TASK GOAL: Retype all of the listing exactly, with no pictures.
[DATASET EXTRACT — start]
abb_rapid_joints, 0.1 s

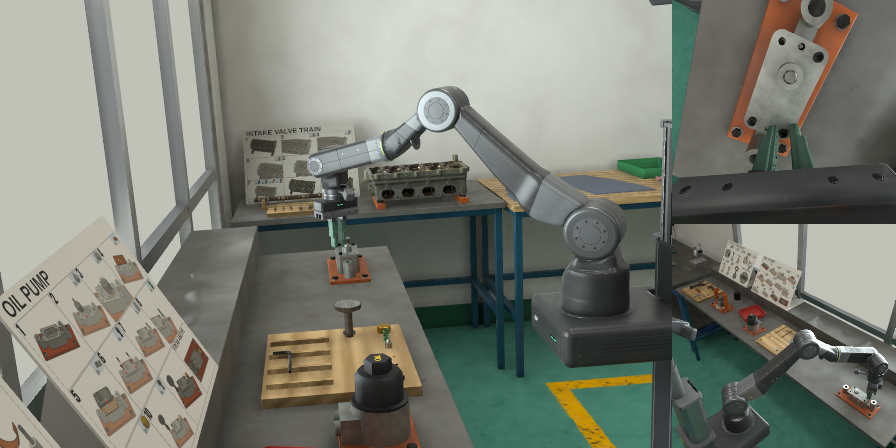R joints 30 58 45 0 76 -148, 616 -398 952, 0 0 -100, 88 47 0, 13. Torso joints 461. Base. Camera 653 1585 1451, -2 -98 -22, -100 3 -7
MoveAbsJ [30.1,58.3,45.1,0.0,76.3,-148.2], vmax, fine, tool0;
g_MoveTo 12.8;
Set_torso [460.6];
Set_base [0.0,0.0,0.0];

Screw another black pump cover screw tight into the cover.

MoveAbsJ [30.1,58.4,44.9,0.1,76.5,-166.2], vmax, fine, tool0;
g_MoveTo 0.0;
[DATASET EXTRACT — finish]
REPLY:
abb_rapid_joints, 0.1 s

R joints 30 58 45 0 76 -148, 616 -398 952, 0 0 -100, 88 47 0, 13. Torso joints 461. Base. Camera 653 1585 1451, -2 -98 -22, -100 3 -7
MoveAbsJ [30.1,58.3,45.1,0.0,76.3,-148.2], vmax, fine, tool0;
g_MoveTo 12.8;
Set_torso [460.6];
Set_base [0.0,0.0,0.0];

Screw another black pump cover screw tight into the cover.

MoveAbsJ [30.1,58.4,44.9,0.1,76.5,-166.2], vmax, fine, tool0;
g_MoveTo 0.0;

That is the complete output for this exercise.